Tilde took a breath. She closed and opened her eyes. Suddenly she felt dangerously clear-headed. “I see it now,” she said. “The last steps. Run. Run!”

Somehow, they did.


They were lazily talking over the wonders and mysteries of the dungeon, about to begin building the pyre, when Hochelaga saw Enheduanna straighten up. The elf was gazing to the south-west.

“Something’s coming,” she said. “From the Abyss! Something’s coming!”

“Those who are not fighters, fall back!” Gryselde ordered everyone, as they all leaped to their feet. “Atrahasis, gather them all, and lead them to Entemena —”

Three figures, two mortals and an elf-woman, burst from the southernmost hall. They were bleeding and gasping for air. The elf put up her hands as she approached the clearing. The mortals were doubled over, and collapsed as they reached the glade. “Help!” cried the elf. “I pray you!”

“Who are you?” shouted Gryselde.

“Come on,” Atrahasis whispered to Hochelaga.

“I can help,” she whispered back.

In the clearing, the elf said: “I am Kezia, a vala of the elf-folk.”

Hochelaga could feel Atrahasis freeze, and hear his breath catch. Enheduanna said: “What?”

“B — Bar — Barthol-o-me-us,” choked out one of the mortals.

“Mistress Tilde,” gasped the other. “Glossologist.”

Hochelaga ran forward to the fallen woman. “Glossologist?” she cried.

The older woman saw her, and said, “Flee. We’re being chased —”

“Ah,” Enheduanna murmured, “I hear them.”

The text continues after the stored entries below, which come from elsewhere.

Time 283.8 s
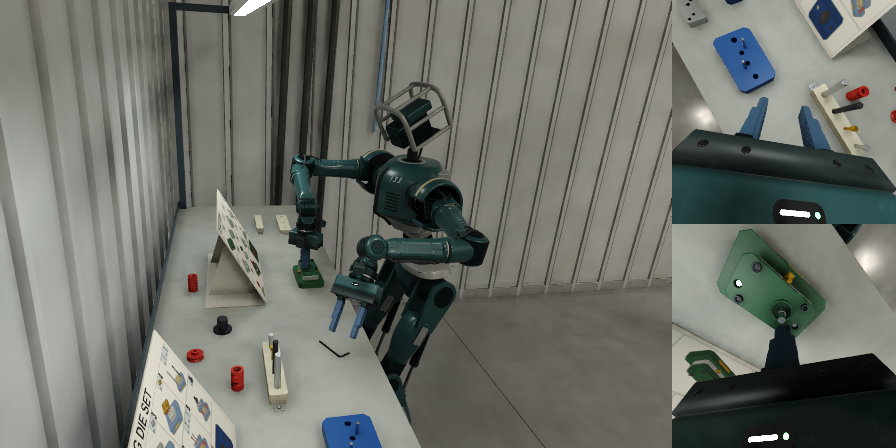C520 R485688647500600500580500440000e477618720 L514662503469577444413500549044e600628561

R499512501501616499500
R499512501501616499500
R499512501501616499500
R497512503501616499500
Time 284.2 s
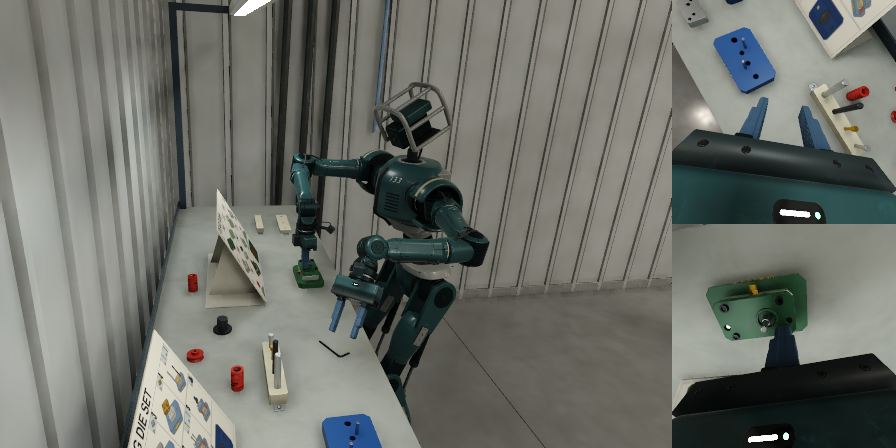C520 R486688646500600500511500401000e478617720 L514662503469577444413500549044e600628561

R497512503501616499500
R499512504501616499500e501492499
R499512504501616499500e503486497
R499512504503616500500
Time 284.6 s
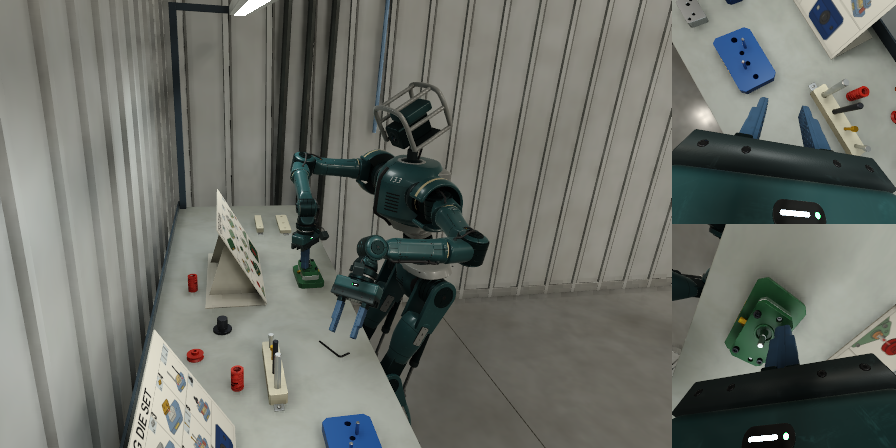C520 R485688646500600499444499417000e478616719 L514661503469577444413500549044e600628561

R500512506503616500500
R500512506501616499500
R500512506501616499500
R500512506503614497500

Then there was a shriek, a bird’s cry, that gave them all pause. From the same hall as the three new people had come emerged a parade of monsters. There were great grim rats, and there were shadowy bats (like the ones that had chased Hochelaga and Ulric the other day), and there were a pair of horrible long-legged spiders with bodies as big as Hochelaga, and there was an overlarge crow that whirled about a terrible lean manlike shape.

“A frightjack,” muttered Gamelyn. “This is very much not good.”

Hochelaga, kneeling, hugged the new glossologist, and wondered what to do.

She understood something more, now, about the dungeon. And she didn’t like it very much.